The unsteady pressure gradient can cause flow noise in prepressure rising of piston pump, and the fluid shock comes up due to the large pressure difference of the piston chamber and discharge port in valve plate. The flow fluctuation control is the optimization objective in previous study, which cannot ensure the steady pressure gradient. Our study is to stabilize the pressure gradient in prepressure rising and control the pressure of piston chamber approaching to the pressure in discharge port after prepressure rising. The models for nonoil shock and dynamic pressure of piston chamber in prepressure rising are established. The parameters of prepressure rising angle, cross angle, wrap angle of V-groove, vertex angle of V-groove, and opening angle of V-groove were optimized, based on which the pressure of the piston chamber approached the pressure in discharge port after prepressure rising, and the pressure gradient is more steady compared to the original parameters. The max pressure gradient decreased by 70.8% and the flow fluctuation declined by 21.4%, which showed the effectivness of optimization.

1. Introduction

Axial piston pump is widely used in hydraulic system due to the advantages of high pressure, compact structure, high efficiency, and flow regulation. The flow fluctuation is the inherent characteristic based on the working principle. Flow fluctuation results in pressure fluctuation which affects the pipe vibration . The flow fluctuation control is a significant method to restrain the pipe vibration and flow noise.

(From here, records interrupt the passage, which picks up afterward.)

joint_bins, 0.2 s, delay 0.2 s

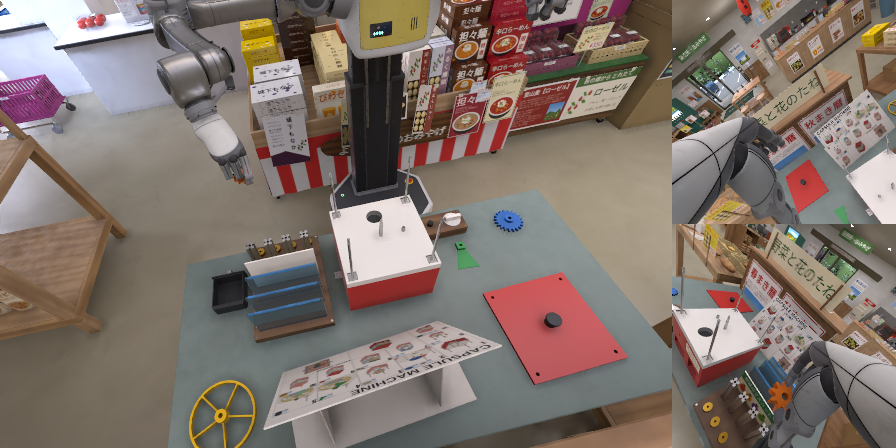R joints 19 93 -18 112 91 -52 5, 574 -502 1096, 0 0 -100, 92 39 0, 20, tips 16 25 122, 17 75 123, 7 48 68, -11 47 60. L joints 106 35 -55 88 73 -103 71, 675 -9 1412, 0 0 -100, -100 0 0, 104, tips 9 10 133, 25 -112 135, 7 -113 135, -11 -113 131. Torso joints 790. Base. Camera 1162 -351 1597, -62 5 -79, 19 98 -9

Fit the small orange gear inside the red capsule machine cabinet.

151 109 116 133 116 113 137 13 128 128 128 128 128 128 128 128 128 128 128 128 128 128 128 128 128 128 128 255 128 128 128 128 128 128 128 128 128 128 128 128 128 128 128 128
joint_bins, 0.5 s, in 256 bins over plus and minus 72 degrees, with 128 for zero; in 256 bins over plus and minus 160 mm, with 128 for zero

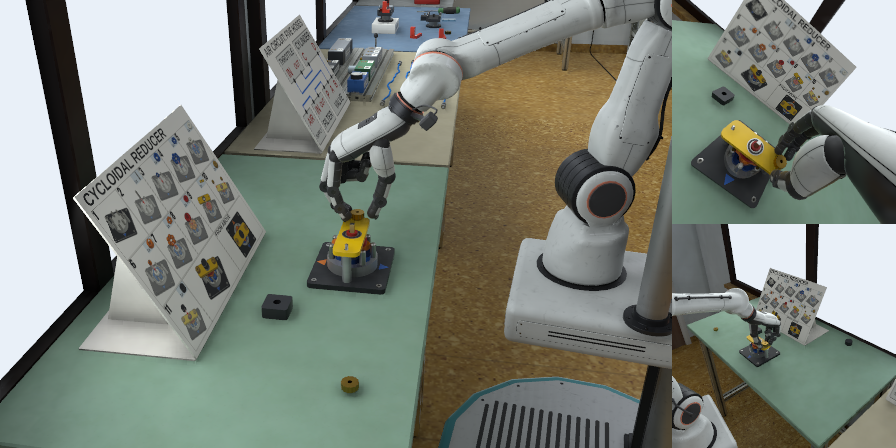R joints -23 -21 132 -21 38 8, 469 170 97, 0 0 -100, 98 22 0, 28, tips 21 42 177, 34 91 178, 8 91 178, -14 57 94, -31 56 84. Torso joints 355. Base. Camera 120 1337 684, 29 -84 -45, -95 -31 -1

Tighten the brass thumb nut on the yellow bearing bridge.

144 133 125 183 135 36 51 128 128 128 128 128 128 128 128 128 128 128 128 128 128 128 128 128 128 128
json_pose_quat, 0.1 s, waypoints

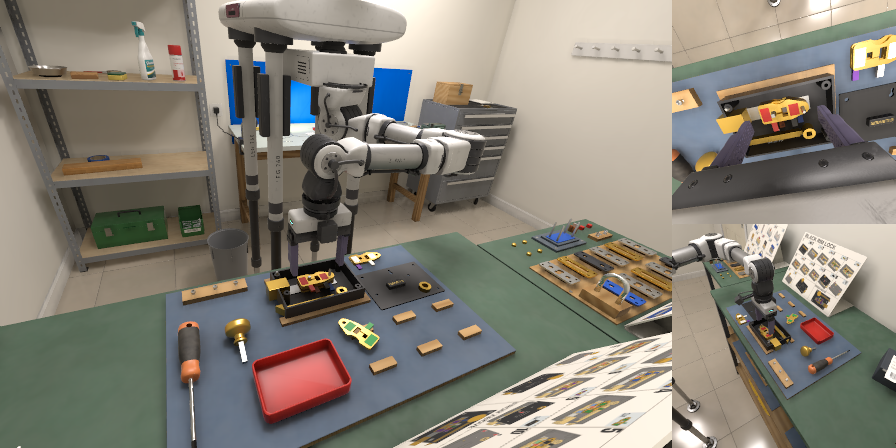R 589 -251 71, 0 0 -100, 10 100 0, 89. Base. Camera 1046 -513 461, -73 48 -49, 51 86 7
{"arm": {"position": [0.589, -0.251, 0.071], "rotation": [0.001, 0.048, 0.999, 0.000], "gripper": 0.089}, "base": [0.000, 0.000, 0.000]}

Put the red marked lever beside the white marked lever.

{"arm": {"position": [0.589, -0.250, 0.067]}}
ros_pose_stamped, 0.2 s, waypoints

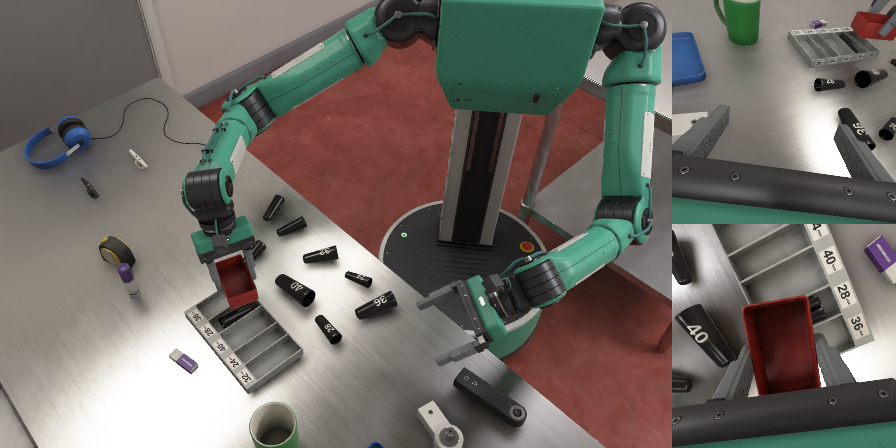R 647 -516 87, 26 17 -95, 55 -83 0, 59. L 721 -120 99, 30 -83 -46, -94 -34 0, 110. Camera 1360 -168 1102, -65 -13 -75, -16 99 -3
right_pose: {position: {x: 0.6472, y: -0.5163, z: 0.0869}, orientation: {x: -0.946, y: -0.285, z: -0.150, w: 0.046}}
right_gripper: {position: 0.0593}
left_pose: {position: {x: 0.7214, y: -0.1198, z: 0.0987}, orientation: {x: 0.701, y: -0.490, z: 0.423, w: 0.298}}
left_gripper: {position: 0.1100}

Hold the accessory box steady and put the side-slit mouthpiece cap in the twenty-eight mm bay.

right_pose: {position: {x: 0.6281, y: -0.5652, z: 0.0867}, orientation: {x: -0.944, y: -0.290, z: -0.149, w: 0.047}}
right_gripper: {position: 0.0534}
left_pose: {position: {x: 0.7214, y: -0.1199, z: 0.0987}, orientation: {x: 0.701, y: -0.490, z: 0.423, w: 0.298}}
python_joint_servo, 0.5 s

Due to the large pressure difference of the oil in piston chamber and discharge port, the oil impulse exists when one piston moves to the discharge port. The pressure of the piston chamber should be increased to the pressure of the discharge port, and then there would be no oil impulse. There are two methods of pressure increasing in advance. (1) The cross angle is set on the valve plate which is nonsymmetrical, and the pressure of the piston chamber can be increased more than that of the symmetrical valve plate; however, the angle of the discharge port is smaller than that of the symmetrical valve plate, which would affect the flow output. (2) Designing an oil way on the valve plate of the prepressure rising region, then the oil can flow backward to the piston chamber. The V-groove and damping hole are two common structures.

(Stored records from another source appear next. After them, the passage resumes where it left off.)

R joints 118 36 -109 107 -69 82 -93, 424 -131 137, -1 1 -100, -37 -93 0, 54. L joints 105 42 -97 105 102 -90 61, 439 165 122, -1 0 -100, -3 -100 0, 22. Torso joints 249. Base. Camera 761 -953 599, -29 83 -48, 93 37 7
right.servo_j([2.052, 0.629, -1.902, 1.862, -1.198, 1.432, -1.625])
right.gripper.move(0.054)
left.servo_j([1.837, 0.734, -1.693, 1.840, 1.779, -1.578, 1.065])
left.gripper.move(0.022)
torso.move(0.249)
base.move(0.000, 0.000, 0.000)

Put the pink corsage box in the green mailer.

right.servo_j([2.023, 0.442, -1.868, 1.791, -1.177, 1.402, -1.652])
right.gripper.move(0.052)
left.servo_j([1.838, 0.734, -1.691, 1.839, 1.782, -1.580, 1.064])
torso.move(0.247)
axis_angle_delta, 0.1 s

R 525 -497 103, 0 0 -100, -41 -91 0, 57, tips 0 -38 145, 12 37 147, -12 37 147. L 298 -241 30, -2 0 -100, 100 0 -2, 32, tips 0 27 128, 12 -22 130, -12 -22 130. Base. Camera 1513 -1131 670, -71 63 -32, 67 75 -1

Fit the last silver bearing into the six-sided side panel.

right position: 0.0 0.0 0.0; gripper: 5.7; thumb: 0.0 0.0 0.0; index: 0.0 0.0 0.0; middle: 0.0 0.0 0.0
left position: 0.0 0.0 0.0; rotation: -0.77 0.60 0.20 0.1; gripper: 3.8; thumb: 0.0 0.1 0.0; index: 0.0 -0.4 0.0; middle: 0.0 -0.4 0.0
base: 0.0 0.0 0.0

References  analyzed the pressure distribution on the valve plate, which shows that the max pressure peak exists near the discharge port of the valve plate. On the other hand, the oil pressure in discharge port is much larger than in the suction port, and the maximum flow fluctuation is determined by the valve plate structure near the discharge port.

The structure optimization of valve plate is the main method to control the flow fluctuation of the pump. Reference  analyzed the effect of the structure of the valve plate on the pressure fluctuation characteristic and presented a new structure with the damping hole and V-groove. Reference  set the dynamic pressure model of the piston chamber and optimized the cross angle and precompressing angle. Reference  optimized the damping hole by using rotating vector method, and the value of the flow fluctuation reduced by 40%. Reference  analyzed three different types (a constant area slot geometry, a linearly varying slot geometry, and a quadratically varying slot geometry) of the valve plate, and the results showed that the constant area slot had the advantage of minimizing the required discharge area of the slot, the linearly varying slot had the shortest slot length, and the quadratically varying slot showed the worst performance. Reference  designed a new adaptive valve plate to control the flow fluctuation, but the reliability is low. Reference  analyzed the effect of the cross angle on the valve plate to the flow fluctuation, and the flow fluctuation decreased based on the optimization of the cross angle.

It is an effective method that the damping groove (hole) and cross angle are optimized to control the flow fluctuation. In previous study, only the parts of the valve plate were optimized; however, the entire structure of the valve plate should be considered. Additionally, the previous optimal objective is to control the flow fluctuation. The pressure gradient in prepressure rising is another significant factor because the flow noise is proportional to the pressure gradient, so the optimizing objective should consider the comprehensive factor of the flow fluctuation and pressure gradient in prepressure rising.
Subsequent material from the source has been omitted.